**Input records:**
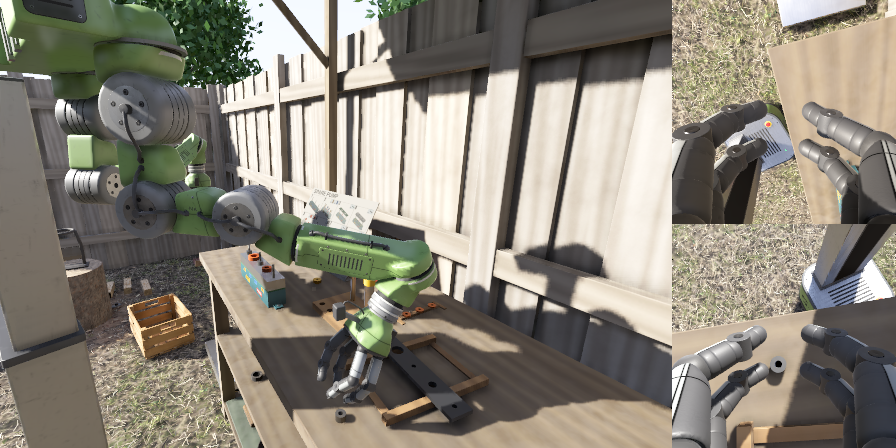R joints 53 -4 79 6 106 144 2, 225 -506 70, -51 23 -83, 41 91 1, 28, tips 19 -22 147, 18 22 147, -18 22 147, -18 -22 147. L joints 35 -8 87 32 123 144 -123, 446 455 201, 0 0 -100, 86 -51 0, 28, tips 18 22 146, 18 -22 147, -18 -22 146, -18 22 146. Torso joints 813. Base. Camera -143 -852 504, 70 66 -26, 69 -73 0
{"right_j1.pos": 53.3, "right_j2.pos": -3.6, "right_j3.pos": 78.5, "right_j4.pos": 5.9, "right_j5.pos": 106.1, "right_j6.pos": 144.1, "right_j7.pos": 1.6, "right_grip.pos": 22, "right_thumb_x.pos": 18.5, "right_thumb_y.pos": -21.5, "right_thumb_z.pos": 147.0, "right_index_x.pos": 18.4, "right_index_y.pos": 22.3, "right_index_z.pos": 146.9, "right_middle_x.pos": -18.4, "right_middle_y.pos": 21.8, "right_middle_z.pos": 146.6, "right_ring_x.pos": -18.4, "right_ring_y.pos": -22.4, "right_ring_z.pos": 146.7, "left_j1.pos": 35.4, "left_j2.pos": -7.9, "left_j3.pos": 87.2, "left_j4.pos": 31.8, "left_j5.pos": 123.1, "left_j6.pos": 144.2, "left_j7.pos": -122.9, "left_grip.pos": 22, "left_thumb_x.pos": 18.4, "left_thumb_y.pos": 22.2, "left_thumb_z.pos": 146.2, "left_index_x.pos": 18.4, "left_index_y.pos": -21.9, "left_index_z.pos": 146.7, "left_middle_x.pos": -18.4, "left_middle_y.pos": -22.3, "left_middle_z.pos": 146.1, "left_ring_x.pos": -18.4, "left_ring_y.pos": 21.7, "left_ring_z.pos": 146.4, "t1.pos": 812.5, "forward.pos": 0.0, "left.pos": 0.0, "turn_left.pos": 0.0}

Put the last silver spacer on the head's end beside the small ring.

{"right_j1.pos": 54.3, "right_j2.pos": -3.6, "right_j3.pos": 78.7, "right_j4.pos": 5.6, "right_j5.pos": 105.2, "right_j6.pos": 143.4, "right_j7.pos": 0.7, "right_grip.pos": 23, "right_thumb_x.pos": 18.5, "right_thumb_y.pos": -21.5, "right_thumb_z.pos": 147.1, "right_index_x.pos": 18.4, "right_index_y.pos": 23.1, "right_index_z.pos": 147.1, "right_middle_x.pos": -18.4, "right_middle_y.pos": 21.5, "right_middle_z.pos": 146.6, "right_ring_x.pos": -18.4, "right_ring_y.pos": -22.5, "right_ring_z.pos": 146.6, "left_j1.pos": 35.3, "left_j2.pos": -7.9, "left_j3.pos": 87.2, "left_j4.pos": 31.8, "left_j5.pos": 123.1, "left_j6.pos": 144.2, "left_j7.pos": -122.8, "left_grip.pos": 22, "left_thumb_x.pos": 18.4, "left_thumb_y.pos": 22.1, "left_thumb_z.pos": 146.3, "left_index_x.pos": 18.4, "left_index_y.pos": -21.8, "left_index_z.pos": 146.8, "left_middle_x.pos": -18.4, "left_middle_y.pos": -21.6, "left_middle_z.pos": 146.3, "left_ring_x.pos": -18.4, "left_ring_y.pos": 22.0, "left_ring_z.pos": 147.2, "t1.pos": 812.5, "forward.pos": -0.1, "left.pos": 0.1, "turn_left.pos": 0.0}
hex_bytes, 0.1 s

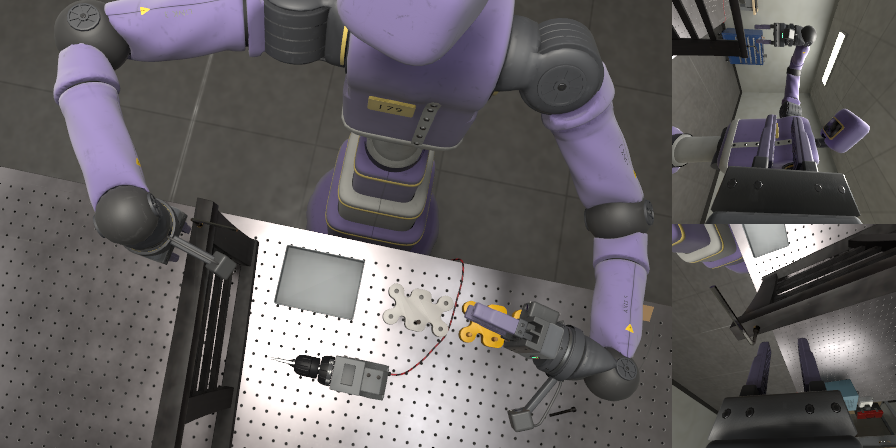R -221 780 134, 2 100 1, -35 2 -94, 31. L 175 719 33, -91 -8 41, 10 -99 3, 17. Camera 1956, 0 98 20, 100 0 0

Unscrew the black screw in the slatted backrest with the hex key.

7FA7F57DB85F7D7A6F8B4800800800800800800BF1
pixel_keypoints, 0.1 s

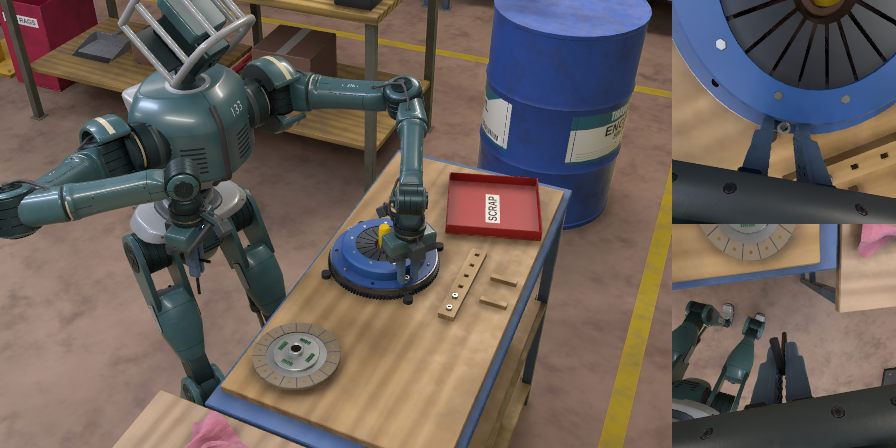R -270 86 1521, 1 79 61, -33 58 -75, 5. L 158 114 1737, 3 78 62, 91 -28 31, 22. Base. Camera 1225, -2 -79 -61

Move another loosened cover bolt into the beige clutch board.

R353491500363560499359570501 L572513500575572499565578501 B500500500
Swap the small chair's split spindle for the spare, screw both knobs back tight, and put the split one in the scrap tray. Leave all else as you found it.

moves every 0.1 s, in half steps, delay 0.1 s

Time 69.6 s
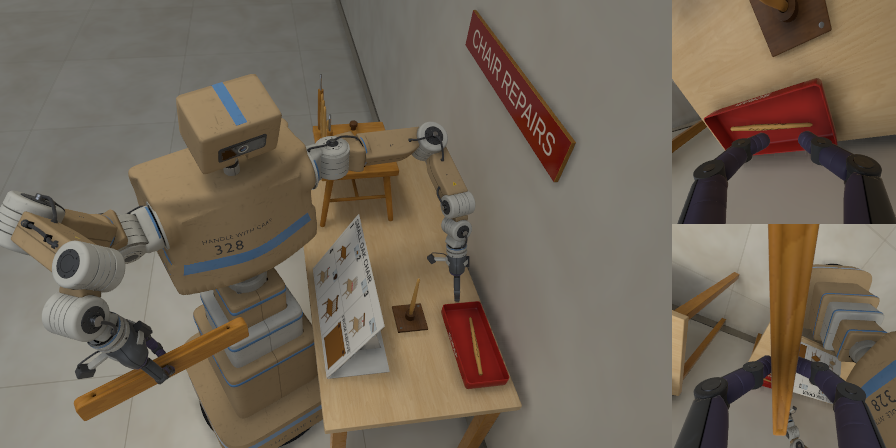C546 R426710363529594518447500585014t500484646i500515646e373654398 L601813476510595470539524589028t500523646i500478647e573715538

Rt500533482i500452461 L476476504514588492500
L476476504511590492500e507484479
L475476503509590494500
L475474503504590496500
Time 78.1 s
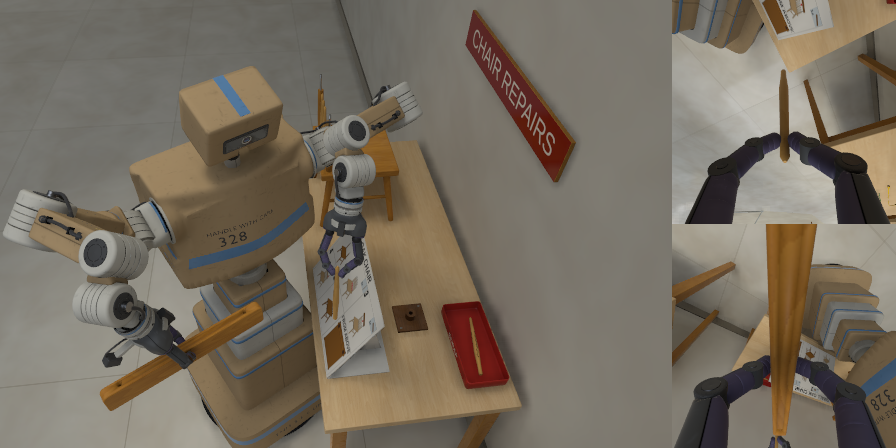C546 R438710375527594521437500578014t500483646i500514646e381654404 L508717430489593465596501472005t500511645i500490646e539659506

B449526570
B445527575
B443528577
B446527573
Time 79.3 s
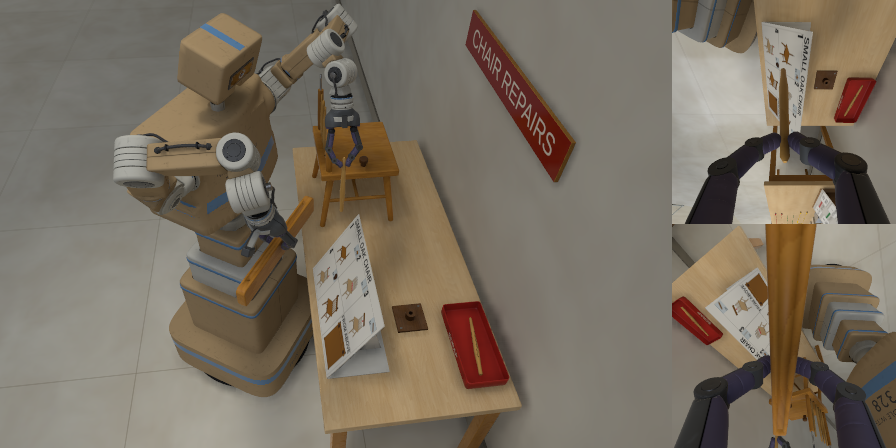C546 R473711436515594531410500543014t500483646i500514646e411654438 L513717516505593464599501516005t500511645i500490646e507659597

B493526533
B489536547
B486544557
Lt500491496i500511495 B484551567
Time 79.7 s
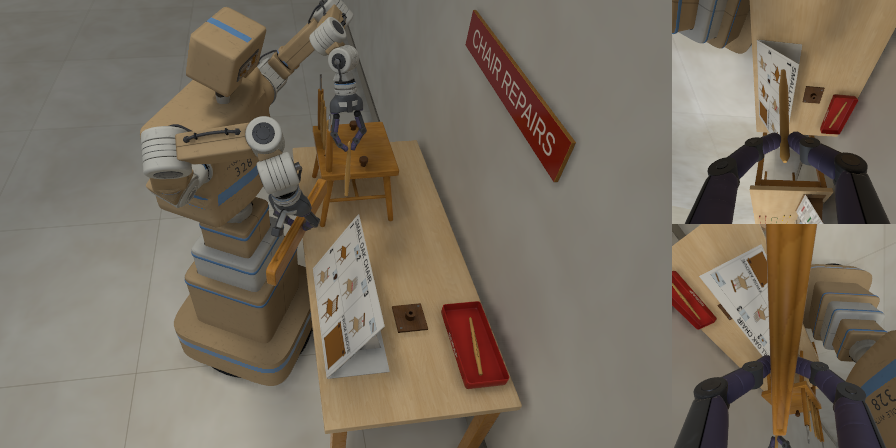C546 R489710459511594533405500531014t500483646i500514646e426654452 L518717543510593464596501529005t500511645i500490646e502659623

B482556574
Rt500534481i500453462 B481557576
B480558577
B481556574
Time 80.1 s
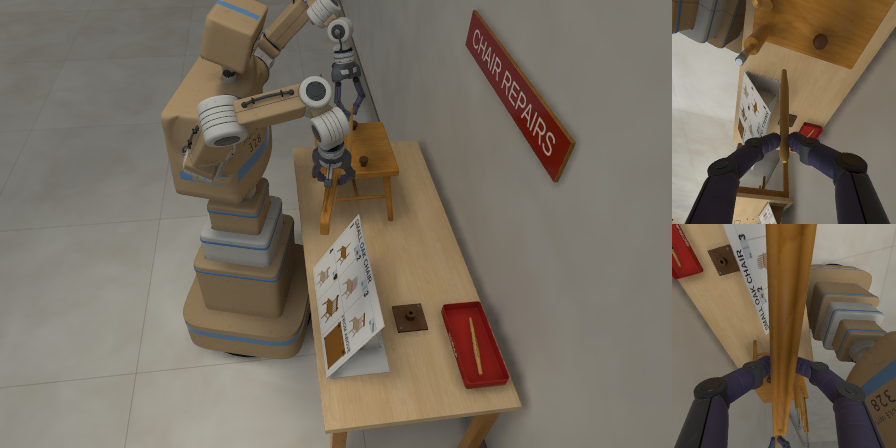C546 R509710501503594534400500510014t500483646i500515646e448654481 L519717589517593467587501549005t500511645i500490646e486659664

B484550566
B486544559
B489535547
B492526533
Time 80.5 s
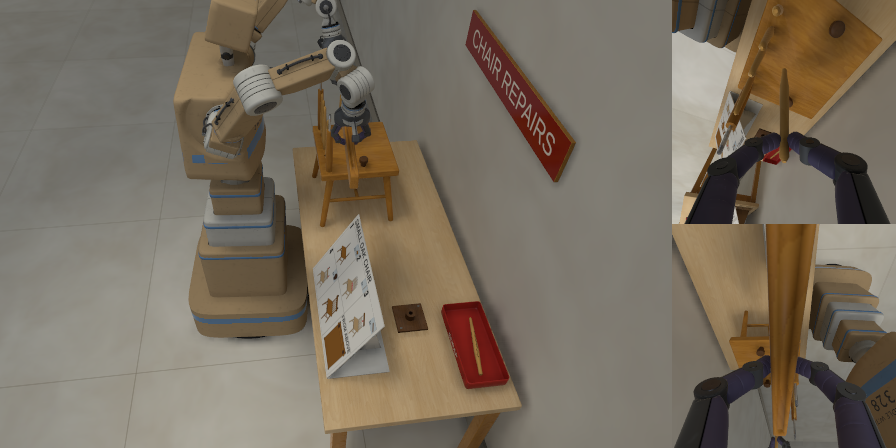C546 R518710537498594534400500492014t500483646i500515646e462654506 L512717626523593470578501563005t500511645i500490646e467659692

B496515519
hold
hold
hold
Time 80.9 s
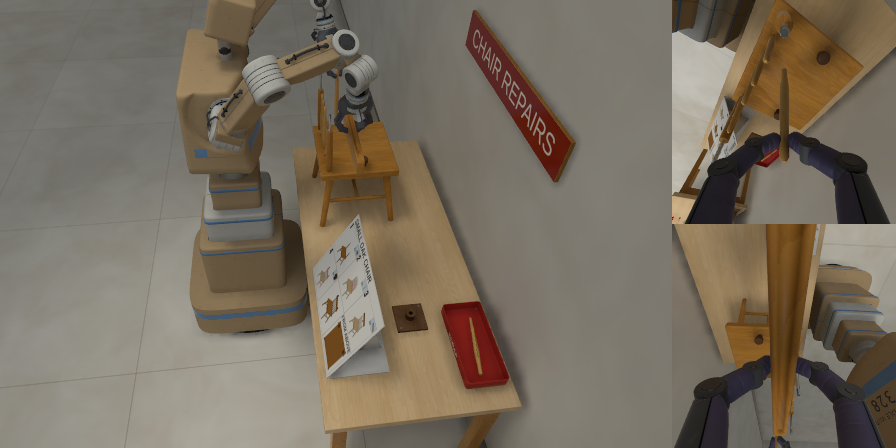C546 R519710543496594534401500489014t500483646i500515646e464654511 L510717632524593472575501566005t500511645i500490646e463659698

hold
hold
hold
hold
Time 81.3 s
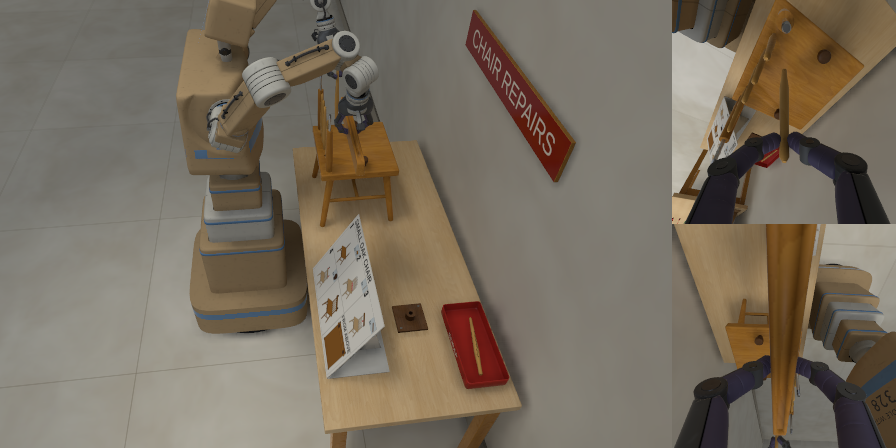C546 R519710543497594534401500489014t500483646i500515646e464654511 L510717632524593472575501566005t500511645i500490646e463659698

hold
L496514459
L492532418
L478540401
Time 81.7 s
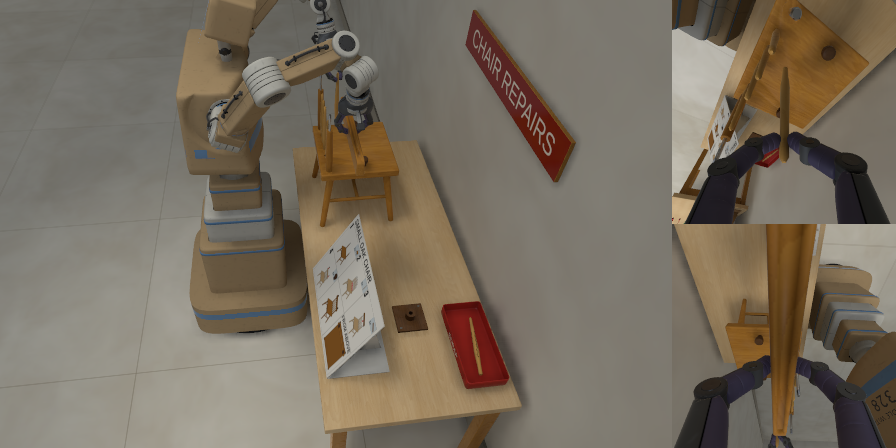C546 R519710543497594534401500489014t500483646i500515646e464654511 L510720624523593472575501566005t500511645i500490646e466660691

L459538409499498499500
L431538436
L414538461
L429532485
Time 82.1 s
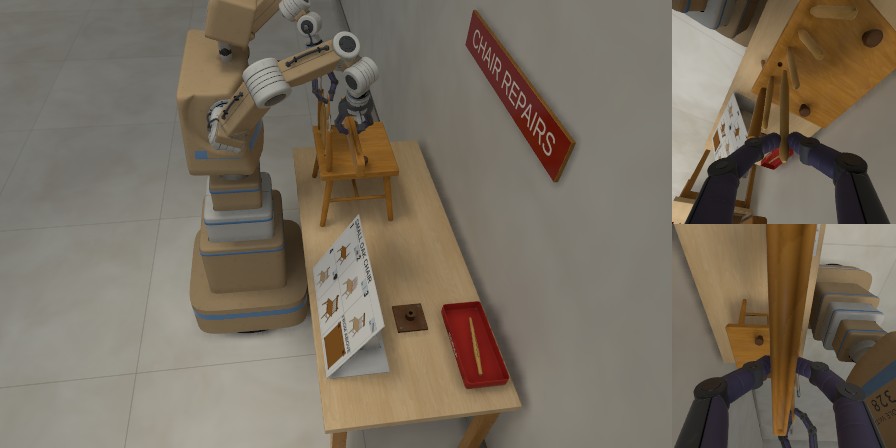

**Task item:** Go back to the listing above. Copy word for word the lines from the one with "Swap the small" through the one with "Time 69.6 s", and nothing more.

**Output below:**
Swap the small chair's split spindle for the spare, screw both knobs back tight, and put the split one in the scrap tray. Leave all else as you found it.

moves every 0.1 s, in half steps, delay 0.1 s

Time 69.6 s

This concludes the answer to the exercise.